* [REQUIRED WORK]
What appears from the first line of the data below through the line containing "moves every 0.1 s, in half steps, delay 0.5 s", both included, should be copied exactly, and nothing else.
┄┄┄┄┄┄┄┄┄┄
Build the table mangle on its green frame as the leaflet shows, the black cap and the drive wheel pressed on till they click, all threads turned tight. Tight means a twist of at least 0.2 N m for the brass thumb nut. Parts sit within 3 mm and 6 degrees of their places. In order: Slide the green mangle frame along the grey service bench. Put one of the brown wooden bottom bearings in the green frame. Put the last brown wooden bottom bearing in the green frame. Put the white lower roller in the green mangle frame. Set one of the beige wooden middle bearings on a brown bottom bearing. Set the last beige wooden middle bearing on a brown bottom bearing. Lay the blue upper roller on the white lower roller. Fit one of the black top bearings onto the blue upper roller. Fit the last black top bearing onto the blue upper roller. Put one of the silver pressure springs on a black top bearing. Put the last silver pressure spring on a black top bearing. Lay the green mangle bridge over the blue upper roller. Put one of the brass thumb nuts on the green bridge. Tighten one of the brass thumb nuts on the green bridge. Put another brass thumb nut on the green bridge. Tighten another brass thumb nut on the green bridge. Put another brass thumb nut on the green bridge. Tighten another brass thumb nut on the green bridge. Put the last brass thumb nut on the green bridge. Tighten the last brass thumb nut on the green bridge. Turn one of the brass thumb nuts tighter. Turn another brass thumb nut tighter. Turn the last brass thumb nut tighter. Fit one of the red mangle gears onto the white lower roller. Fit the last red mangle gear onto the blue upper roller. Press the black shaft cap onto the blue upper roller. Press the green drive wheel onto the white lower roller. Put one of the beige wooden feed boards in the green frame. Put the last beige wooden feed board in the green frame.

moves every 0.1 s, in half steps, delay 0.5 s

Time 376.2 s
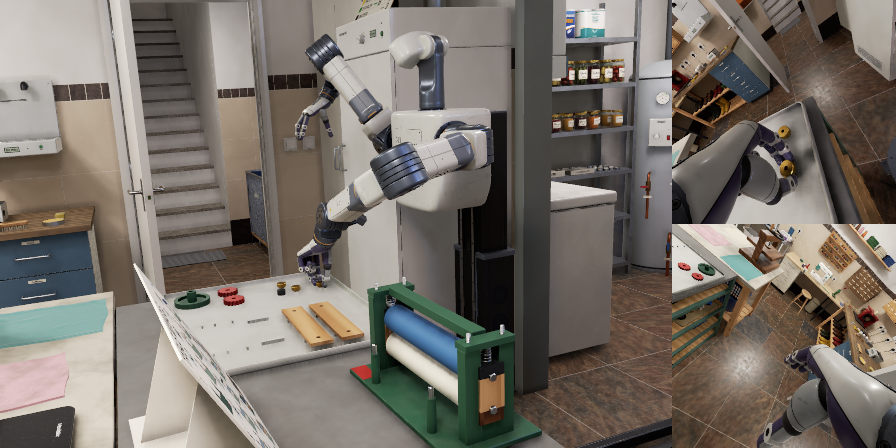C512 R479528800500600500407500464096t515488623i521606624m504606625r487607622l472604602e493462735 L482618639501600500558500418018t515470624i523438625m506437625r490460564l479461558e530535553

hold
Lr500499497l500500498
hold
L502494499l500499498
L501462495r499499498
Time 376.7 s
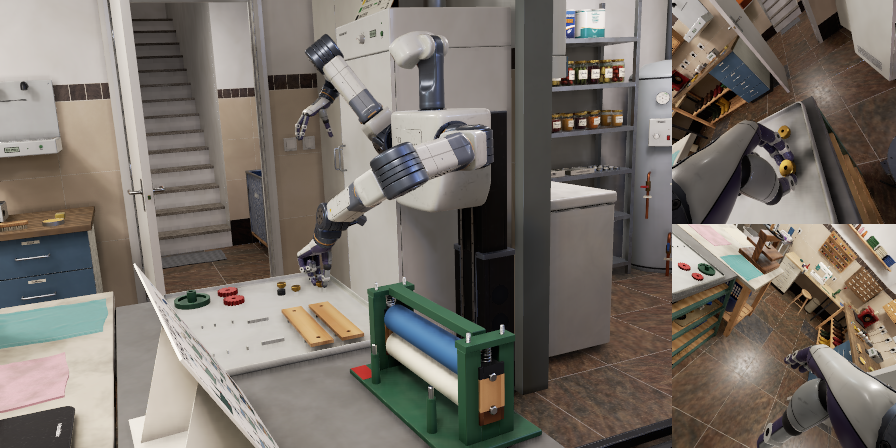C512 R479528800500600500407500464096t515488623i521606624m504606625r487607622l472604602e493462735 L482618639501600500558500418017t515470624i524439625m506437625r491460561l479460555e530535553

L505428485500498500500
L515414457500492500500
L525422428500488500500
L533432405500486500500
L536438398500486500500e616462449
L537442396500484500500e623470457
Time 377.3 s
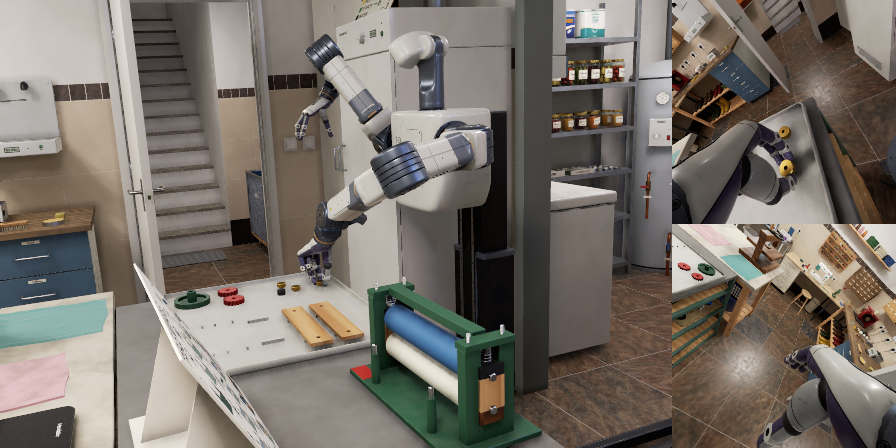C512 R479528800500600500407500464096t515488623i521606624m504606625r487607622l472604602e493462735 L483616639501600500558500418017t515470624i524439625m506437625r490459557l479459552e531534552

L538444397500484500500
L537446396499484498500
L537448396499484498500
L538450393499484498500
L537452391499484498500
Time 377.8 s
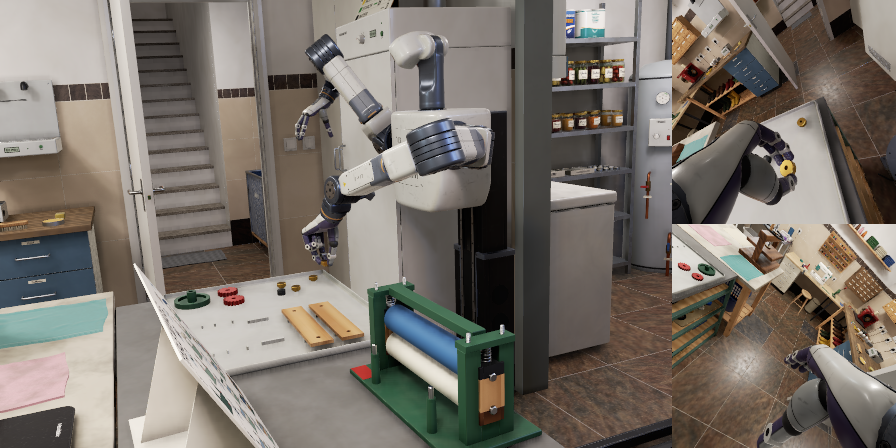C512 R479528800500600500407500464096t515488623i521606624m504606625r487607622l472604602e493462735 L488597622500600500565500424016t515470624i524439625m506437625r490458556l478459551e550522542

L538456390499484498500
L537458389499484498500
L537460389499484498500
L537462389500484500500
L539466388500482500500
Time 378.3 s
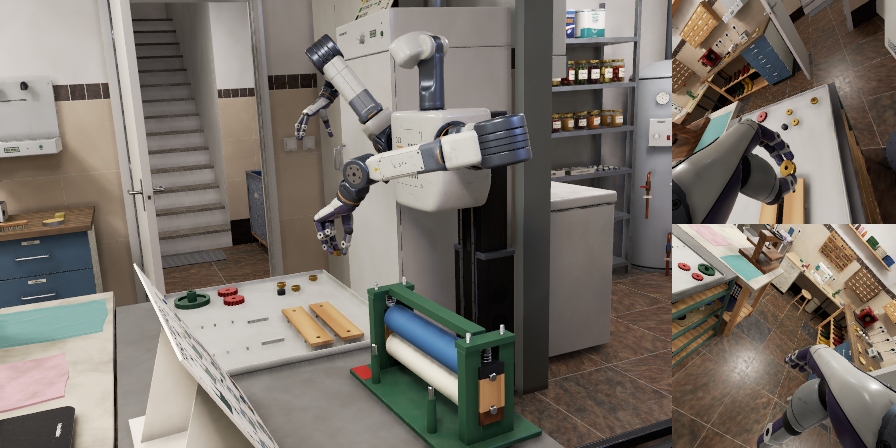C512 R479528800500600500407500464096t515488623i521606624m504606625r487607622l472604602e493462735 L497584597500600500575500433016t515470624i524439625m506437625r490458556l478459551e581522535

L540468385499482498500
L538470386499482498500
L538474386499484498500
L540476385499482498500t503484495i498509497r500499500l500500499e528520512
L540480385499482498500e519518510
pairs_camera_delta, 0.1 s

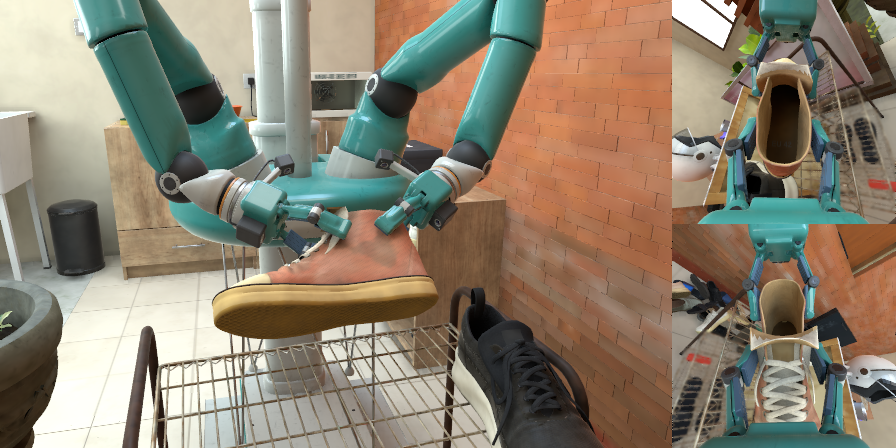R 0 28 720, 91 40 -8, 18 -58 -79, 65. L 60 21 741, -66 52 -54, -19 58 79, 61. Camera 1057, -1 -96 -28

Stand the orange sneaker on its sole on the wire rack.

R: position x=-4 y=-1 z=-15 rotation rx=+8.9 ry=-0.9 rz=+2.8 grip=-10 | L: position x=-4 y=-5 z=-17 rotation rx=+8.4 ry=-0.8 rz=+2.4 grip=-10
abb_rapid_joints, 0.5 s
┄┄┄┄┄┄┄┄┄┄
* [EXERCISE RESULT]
Build the table mangle on its green frame as the leaflet shows, the black cap and the drive wheel pressed on till they click, all threads turned tight. Tight means a twist of at least 0.2 N m for the brass thumb nut. Parts sit within 3 mm and 6 degrees of their places. In order: Slide the green mangle frame along the grey service bench. Put one of the brown wooden bottom bearings in the green frame. Put the last brown wooden bottom bearing in the green frame. Put the white lower roller in the green mangle frame. Set one of the beige wooden middle bearings on a brown bottom bearing. Set the last beige wooden middle bearing on a brown bottom bearing. Lay the blue upper roller on the white lower roller. Fit one of the black top bearings onto the blue upper roller. Fit the last black top bearing onto the blue upper roller. Put one of the silver pressure springs on a black top bearing. Put the last silver pressure spring on a black top bearing. Lay the green mangle bridge over the blue upper roller. Put one of the brass thumb nuts on the green bridge. Tighten one of the brass thumb nuts on the green bridge. Put another brass thumb nut on the green bridge. Tighten another brass thumb nut on the green bridge. Put another brass thumb nut on the green bridge. Tighten another brass thumb nut on the green bridge. Put the last brass thumb nut on the green bridge. Tighten the last brass thumb nut on the green bridge. Turn one of the brass thumb nuts tighter. Turn another brass thumb nut tighter. Turn the last brass thumb nut tighter. Fit one of the red mangle gears onto the white lower roller. Fit the last red mangle gear onto the blue upper roller. Press the black shaft cap onto the blue upper roller. Press the green drive wheel onto the white lower roller. Put one of the beige wooden feed boards in the green frame. Put the last beige wooden feed board in the green frame.

moves every 0.1 s, in half steps, delay 0.5 s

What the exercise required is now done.